Мое собственное участие было ограниченным. Я смотрела и только временами оказывала посильную помощь: тут пощекотала, там погладила, лизнула, укусила, ничего больше, за исключением одного внезапного грубого проникновения сзади. Я не заметила, как он приблизился, это был один из «Четырех шкур», парень деревенского типа, он объяснил мне, что впервые попробовал именно этот способ в двенадцать лет с овцой и теперь не только предпочитает зад переду, но и овец козам, или, он сказал, девушкам? Как и у остальных «Шкур», его речь была трудна для понимания – так же, как и песни. Если бы у меня в руке оказались ножницы, я бы его тут же на месте кастрировала, но, раз их не было, я молча страдала и даже, честно говоря, испытывала извращенное мазохистское, в стиле Майрона, удовольствие от неприятной ситуации, в которую попала Майра Брекинридж, победоносная амазонка.

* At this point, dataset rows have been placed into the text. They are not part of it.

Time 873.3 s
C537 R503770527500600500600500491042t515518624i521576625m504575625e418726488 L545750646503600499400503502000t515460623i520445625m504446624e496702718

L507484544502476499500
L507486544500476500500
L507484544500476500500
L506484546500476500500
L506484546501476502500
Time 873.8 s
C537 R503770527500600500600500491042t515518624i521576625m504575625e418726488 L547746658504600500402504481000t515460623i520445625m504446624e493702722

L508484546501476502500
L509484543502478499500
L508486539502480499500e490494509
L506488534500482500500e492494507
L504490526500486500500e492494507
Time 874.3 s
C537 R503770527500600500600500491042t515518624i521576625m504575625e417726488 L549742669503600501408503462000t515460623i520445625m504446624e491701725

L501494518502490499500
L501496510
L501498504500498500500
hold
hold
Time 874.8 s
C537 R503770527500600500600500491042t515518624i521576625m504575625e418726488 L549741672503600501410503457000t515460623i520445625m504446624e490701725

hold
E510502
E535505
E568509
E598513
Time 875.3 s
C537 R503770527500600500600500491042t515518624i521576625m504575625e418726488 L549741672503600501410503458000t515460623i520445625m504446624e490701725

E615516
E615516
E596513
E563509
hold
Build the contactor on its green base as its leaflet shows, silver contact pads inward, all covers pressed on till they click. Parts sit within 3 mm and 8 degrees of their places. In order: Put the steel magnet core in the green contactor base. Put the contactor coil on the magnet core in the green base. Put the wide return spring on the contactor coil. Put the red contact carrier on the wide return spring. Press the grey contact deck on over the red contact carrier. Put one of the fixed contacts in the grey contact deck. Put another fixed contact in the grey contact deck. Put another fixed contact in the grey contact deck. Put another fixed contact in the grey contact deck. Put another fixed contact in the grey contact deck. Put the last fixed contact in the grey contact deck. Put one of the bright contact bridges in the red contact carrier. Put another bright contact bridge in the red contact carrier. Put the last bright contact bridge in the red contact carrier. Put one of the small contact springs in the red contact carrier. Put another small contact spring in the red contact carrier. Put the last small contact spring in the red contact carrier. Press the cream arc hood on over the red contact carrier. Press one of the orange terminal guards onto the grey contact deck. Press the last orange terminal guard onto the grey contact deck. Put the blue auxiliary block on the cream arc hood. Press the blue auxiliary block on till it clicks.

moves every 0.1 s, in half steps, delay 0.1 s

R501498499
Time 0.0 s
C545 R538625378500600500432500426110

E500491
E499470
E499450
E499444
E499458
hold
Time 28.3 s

Потом, разрядившись, он оставил меня и продолжил свой бычий путь. Я, разумеется, когда-нибудь возьму реванш, когда-нибудь и как-нибудь… даже если мне придется ждать двенадцать лет! Майра Брекинридж непримирима и безжалостна.
Эти красочные заметки исключительно для вашей пользы, дорогой Рандольф. Примеры поведения, которое вы, по сути, презираете (Клем, конечно, еврей, но он калифорниец. Калифорния – это среда, в которой все растворяется до полной однородности; иудаизм – не исключение). Даже вы, со всеми вашими предрассудками, не могли бы остаться равнодушным к тому, с какой легкостью действуют эти молодые люди, не опасаясь ответственности и не боясь скомпрометировать себя. Мужчины, не задумываясь, действуют именно в той манере, которую общество считает истинно мужской (грубой, разрушительной, направленной исключительно в женскую промежность); они играют телами с чисто спортивным интересом, и кажется, что нет такой фантазии, на осуществление которой они бы не осмелились. Все делается в открытую, и как сказал мне один из них, отдыхая на полу между совокуплениями: «После этих мероприятий я неделю ни о чем таком не думаю. Мне ничего не нужно. Я никогда не чувствую себя так хорошо, как после настоящей вечеринки». Так что вакханалии все еще необходимы. Отсутствие их, определенно, делает нашу жизнь нервной и тревожной. Несомненно, доступ к подобного рода удовольствиям в молодости совершенно изменил бы меня. К счастью, как оказалось, я избежала этого. Если бы не так, Майры Брекинридж, сотворившей себя, никогда бы не было – недопустимая потеря для современности.
25
Известная улица в богатом еврейском квартале Бронкса в Нью-Йорке.